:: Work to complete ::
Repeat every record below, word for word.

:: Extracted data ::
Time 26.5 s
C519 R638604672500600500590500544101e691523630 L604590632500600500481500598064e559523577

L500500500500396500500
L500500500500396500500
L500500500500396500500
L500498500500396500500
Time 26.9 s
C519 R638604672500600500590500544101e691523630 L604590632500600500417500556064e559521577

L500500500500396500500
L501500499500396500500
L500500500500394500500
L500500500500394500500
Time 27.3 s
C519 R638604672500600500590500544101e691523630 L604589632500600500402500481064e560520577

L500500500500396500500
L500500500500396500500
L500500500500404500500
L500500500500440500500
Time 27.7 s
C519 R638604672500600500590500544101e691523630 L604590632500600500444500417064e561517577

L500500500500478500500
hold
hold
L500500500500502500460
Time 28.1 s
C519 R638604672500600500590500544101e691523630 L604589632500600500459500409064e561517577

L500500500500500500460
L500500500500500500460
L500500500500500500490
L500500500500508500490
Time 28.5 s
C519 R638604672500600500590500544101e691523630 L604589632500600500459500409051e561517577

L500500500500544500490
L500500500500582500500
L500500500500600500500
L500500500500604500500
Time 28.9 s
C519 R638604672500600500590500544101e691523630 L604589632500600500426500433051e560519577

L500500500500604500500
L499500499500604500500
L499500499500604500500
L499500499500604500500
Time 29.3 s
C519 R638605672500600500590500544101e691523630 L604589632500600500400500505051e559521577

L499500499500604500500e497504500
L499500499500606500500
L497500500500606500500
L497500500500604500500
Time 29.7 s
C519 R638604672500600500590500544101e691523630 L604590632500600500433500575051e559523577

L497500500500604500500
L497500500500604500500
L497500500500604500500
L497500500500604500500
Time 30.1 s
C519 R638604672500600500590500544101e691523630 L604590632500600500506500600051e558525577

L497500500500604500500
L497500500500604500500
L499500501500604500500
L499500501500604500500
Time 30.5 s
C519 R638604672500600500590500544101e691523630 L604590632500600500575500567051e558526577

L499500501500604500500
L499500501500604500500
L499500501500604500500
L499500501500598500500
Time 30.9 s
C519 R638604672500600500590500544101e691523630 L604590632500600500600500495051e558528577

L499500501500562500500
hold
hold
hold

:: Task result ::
Time 26.5 s
C519 R638604672500600500590500544101e691523630 L604590632500600500481500598064e559523577

L500500500500396500500
L500500500500396500500
L500500500500396500500
L500498500500396500500
Time 26.9 s
C519 R638604672500600500590500544101e691523630 L604590632500600500417500556064e559521577

L500500500500396500500
L501500499500396500500
L500500500500394500500
L500500500500394500500
Time 27.3 s
C519 R638604672500600500590500544101e691523630 L604589632500600500402500481064e560520577

L500500500500396500500
L500500500500396500500
L500500500500404500500
L500500500500440500500
Time 27.7 s
C519 R638604672500600500590500544101e691523630 L604590632500600500444500417064e561517577

L500500500500478500500
hold
hold
L500500500500502500460
Time 28.1 s
C519 R638604672500600500590500544101e691523630 L604589632500600500459500409064e561517577

L500500500500500500460
L500500500500500500460
L500500500500500500490
L500500500500508500490
Time 28.5 s
C519 R638604672500600500590500544101e691523630 L604589632500600500459500409051e561517577

L500500500500544500490
L500500500500582500500
L500500500500600500500
L500500500500604500500
Time 28.9 s
C519 R638604672500600500590500544101e691523630 L604589632500600500426500433051e560519577

L500500500500604500500
L499500499500604500500
L499500499500604500500
L499500499500604500500
Time 29.3 s
C519 R638605672500600500590500544101e691523630 L604589632500600500400500505051e559521577

L499500499500604500500e497504500
L499500499500606500500
L497500500500606500500
L497500500500604500500
Time 29.7 s
C519 R638604672500600500590500544101e691523630 L604590632500600500433500575051e559523577

L497500500500604500500
L497500500500604500500
L497500500500604500500
L497500500500604500500
Time 30.1 s
C519 R638604672500600500590500544101e691523630 L604590632500600500506500600051e558525577

L497500500500604500500
L497500500500604500500
L499500501500604500500
L499500501500604500500
Time 30.5 s
C519 R638604672500600500590500544101e691523630 L604590632500600500575500567051e558526577

L499500501500604500500
L499500501500604500500
L499500501500604500500
L499500501500598500500
Time 30.9 s
C519 R638604672500600500590500544101e691523630 L604590632500600500600500495051e558528577

L499500501500562500500
hold
hold
hold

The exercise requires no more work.